Haven't had much time to post, but as a way of a quick update on how Krassi's doing, we're in the middle of a low week. After three weeks of a honeymoon of sorts after coming home, he's more or less alternated between good weeks and rough weeks. Last week we had some really sweet moments, and those were all the more precious coming after a week when it sure seemed like he really didn't like me at all. (I am, after all, not only the one who feeds him and massages his feet and snuggles him into bed at night (which, by the way, is not really his favorite thing. He tolerates it MUCH better than he did, but it's still awfully close for him), but I'm also the one who puts on his AFOs and encourages him to stand and sit properly in them, the one who brushes and flosses his teeth, and the terrible ogre who bandages up his cracked finger every night before bed so it has a chance to heal. And when I talk about a bandage, I mean a serious two-bandaid, three-layers-of-waterproof-tape-so-he's-wrapped-from-the-tip-of-his-finger-down-to-where-it-meets-his-hand kind of bandage so that 75% of the time he can't get it off by morning. I'm the one who works on stretching his inner thigh muscles knowing that if he has any articular cartiledge left that they're going to want to do surgery to replace his hip joints, and that will likely require muscle relaxants so those inner thighs don't pull them right back out of joint, and I don't want to see him on any more of those than are necessary knowing the impact it will have on his overall ability to use his muscles...)
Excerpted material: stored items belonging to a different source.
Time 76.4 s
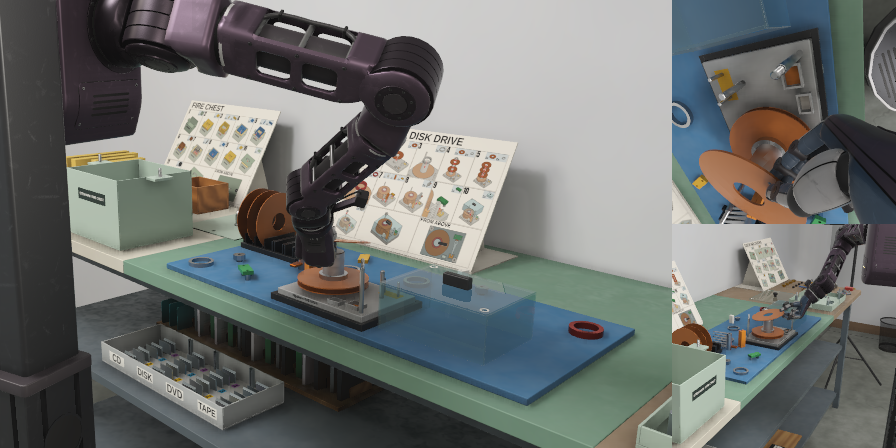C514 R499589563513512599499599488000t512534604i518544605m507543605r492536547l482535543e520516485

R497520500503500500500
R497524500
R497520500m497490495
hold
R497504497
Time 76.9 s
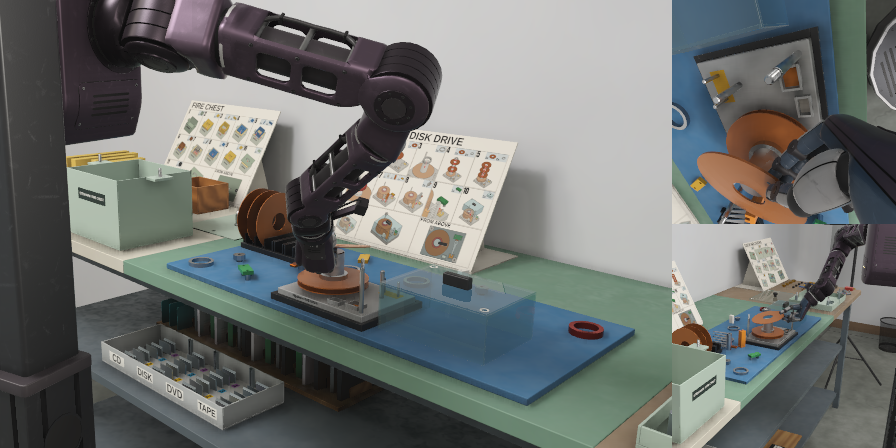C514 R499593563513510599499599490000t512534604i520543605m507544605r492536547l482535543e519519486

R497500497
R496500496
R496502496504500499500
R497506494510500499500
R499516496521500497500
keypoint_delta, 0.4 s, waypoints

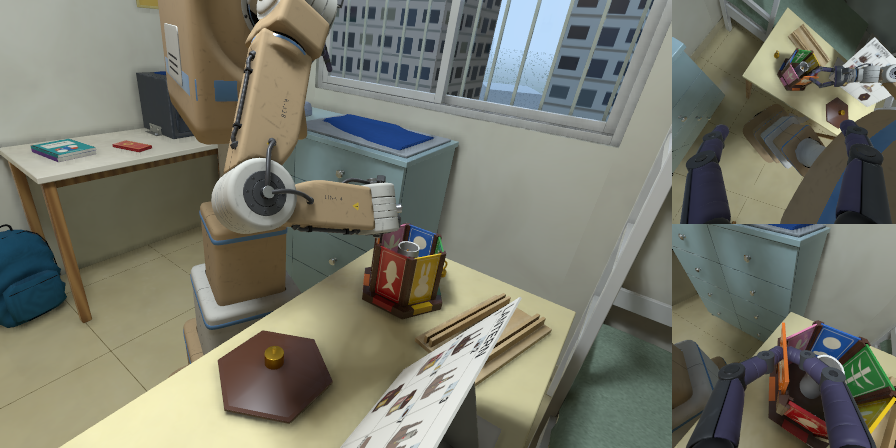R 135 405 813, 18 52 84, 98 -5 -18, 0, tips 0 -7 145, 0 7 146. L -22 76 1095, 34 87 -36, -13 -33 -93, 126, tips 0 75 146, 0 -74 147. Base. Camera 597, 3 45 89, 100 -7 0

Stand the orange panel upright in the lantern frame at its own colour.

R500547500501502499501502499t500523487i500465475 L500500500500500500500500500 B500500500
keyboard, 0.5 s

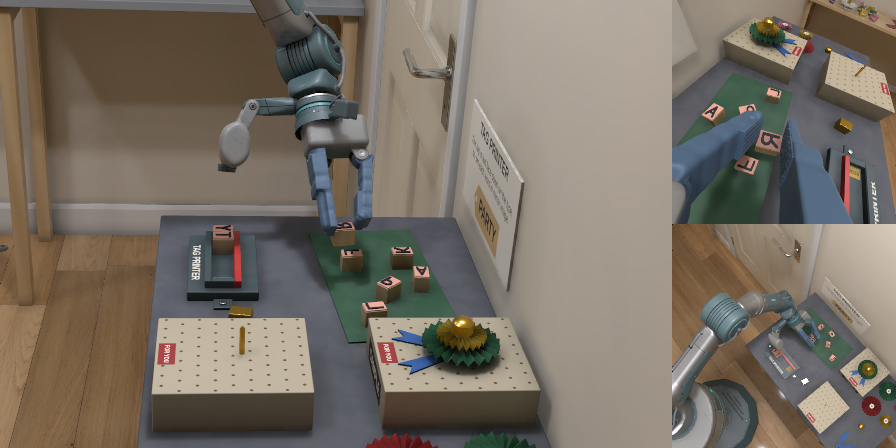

This week, though, is the first where eating has been a struggle for him. It's a challenge to know how much I should push to get some food into him, how much I should cater to what he likes (applesauce usually goes down okay, but is not the highest in overall nutritional value), and how much do I simply back off and wait until it's not an issue? Or does he need some pushing from me to learn to be accustomed to what it means to have a feeling of being fed instead of living day in and day out for years with the ache of hunger until that becomes "normal" and anything else is difficult?
During the rough weeks we see periods of unexplained (by immediate circumstances, but likely many possible explanations if one considers his trauma-filled past) distress. Sometimes its simply low-grade whimpering, sometimes full out tears. And there is often nothing we can do at those times that visibly provides any comfort to him. In fact, it sometimes seems as though comfort in itself is distressing because it is unfamiliar.
So do we leave him to the comfort of the familiar? Or guide him through the challenge of learning a new frame of reference? And, knowing already that we have chosen to remove him from the "comfort" of his familiar, knowing how very bad that familiar was, how do we best walk this child through the process of re-learning everything he's ever known to be true??
As I skim back over these words, I realize that at the surface they sound hopeless. But that is not what it lives like here. Impossible for me to figure out? Yes. Impossible, likely, for anyone (even Krassi!) to figure out? Yes!! But this is the life God has laid out for us, so we will walk it day by day, moment by moment. "Whatever he tells you to do, do it!" (John 2:5) "Work, because God is with you." (Haggai 2:4 - from our sermon this morning) "Do not be terrified, do not be discouraged, for the Lord your God will be with you wherever you go." (Joshua 1:9 - from Sunday School this morning.) These little blips hardly do justice to any one of these passages (which can just as easily be taken out of context as the one I shared last night!) but hopefully give a sampling of how we are being strengthened to take on the bigger-than-we-are task that is before us.